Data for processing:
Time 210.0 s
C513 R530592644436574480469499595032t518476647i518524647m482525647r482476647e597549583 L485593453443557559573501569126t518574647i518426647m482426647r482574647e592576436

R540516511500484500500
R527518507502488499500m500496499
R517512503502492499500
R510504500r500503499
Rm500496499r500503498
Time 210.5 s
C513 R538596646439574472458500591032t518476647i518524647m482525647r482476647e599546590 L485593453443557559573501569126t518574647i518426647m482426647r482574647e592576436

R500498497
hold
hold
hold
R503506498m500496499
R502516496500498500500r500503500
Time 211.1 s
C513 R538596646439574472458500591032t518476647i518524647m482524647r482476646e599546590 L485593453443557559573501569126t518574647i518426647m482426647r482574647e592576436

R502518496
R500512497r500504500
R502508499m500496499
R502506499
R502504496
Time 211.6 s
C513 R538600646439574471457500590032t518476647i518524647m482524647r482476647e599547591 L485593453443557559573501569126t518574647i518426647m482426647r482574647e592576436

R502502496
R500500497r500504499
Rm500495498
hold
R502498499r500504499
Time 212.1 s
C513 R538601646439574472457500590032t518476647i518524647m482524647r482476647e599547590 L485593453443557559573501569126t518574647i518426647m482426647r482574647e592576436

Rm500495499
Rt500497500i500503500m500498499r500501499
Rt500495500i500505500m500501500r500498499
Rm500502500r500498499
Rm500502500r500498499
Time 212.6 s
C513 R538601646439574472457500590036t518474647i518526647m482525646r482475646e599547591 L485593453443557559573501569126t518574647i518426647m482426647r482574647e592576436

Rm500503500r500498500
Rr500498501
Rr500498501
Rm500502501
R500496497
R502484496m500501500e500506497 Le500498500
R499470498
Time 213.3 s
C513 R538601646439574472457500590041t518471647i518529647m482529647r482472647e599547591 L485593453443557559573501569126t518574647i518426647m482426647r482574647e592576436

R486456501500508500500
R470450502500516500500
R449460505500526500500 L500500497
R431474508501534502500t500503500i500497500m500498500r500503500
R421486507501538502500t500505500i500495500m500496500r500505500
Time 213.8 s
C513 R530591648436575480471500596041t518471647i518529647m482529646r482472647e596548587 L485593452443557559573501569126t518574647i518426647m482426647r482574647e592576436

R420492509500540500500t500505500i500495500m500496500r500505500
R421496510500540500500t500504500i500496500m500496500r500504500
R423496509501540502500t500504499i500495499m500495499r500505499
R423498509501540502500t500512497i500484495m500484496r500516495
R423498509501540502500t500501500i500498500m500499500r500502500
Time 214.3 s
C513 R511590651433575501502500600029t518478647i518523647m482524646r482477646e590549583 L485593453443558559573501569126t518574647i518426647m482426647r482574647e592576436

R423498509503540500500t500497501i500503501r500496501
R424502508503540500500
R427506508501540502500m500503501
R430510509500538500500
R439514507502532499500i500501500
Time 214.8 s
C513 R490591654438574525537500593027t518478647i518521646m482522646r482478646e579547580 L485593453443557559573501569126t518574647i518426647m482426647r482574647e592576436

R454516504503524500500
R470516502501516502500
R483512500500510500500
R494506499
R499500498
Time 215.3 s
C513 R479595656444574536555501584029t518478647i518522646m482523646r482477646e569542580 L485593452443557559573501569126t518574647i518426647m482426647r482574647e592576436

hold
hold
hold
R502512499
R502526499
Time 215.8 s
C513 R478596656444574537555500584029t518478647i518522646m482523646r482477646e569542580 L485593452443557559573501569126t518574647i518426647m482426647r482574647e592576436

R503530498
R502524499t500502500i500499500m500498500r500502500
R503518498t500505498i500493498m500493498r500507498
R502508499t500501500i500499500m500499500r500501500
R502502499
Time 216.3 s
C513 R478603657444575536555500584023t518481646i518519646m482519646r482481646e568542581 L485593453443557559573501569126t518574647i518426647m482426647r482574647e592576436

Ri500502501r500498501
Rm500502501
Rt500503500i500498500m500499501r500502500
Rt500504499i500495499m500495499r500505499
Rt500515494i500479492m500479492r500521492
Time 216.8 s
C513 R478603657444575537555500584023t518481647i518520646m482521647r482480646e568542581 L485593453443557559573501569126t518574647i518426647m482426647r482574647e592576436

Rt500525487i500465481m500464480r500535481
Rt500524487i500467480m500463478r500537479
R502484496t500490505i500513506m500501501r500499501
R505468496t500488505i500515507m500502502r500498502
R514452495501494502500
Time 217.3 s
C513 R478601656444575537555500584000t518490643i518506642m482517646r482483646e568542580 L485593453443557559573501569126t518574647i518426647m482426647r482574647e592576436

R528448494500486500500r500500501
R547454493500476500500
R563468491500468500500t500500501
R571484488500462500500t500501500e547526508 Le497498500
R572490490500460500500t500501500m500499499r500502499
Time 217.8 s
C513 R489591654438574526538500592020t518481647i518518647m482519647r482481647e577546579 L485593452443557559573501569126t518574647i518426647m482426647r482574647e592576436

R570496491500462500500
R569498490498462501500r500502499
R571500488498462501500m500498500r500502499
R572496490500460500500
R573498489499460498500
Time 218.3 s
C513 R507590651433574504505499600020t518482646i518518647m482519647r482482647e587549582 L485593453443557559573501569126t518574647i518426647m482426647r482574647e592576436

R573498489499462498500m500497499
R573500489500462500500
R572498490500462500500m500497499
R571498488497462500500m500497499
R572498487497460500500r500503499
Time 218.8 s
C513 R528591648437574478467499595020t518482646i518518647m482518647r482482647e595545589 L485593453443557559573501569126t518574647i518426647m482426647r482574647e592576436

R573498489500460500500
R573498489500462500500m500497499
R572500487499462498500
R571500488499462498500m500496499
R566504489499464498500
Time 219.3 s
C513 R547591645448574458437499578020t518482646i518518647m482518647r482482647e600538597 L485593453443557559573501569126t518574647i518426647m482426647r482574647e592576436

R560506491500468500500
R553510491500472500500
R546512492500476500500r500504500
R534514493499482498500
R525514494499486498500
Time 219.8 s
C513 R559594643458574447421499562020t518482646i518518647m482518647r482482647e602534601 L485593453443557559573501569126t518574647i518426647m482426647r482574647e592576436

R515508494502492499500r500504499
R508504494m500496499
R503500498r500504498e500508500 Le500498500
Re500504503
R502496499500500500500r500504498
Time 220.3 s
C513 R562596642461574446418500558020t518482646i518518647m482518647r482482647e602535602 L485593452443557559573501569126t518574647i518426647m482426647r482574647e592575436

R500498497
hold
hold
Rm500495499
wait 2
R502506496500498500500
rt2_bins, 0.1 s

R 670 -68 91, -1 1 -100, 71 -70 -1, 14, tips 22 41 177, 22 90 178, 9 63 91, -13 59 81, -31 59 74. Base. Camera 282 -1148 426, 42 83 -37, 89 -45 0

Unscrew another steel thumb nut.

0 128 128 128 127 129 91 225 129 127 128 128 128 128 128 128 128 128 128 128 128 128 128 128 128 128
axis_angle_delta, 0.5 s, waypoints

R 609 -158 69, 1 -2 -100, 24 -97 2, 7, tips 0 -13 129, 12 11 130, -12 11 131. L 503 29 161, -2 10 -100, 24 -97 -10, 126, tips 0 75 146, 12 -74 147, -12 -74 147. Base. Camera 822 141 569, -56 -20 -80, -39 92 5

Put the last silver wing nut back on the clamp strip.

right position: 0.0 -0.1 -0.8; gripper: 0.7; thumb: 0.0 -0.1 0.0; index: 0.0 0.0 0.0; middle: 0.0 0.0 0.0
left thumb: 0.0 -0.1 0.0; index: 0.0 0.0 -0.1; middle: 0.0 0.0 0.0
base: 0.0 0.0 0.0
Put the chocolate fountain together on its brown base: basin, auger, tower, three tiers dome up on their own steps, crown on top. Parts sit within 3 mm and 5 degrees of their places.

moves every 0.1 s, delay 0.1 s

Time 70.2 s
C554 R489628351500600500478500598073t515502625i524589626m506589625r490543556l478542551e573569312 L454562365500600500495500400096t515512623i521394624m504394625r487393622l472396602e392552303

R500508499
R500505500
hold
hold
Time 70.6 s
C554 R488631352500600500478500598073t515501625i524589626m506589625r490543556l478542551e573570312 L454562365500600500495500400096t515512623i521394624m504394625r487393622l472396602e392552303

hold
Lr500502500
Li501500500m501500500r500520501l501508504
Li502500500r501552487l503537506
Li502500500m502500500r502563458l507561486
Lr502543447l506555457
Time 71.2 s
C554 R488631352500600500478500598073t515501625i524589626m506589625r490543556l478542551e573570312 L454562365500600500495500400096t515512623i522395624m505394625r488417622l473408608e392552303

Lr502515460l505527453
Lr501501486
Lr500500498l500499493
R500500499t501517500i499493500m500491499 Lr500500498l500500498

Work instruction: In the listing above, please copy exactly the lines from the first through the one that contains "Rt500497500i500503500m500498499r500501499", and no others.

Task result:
Time 210.0 s
C513 R530592644436574480469499595032t518476647i518524647m482525647r482476647e597549583 L485593453443557559573501569126t518574647i518426647m482426647r482574647e592576436

R540516511500484500500
R527518507502488499500m500496499
R517512503502492499500
R510504500r500503499
Rm500496499r500503498
Time 210.5 s
C513 R538596646439574472458500591032t518476647i518524647m482525647r482476647e599546590 L485593453443557559573501569126t518574647i518426647m482426647r482574647e592576436

R500498497
hold
hold
hold
R503506498m500496499
R502516496500498500500r500503500
Time 211.1 s
C513 R538596646439574472458500591032t518476647i518524647m482524647r482476646e599546590 L485593453443557559573501569126t518574647i518426647m482426647r482574647e592576436

R502518496
R500512497r500504500
R502508499m500496499
R502506499
R502504496
Time 211.6 s
C513 R538600646439574471457500590032t518476647i518524647m482524647r482476647e599547591 L485593453443557559573501569126t518574647i518426647m482426647r482574647e592576436

R502502496
R500500497r500504499
Rm500495498
hold
R502498499r500504499
Time 212.1 s
C513 R538601646439574472457500590032t518476647i518524647m482524647r482476647e599547590 L485593453443557559573501569126t518574647i518426647m482426647r482574647e592576436

Rm500495499
Rt500497500i500503500m500498499r500501499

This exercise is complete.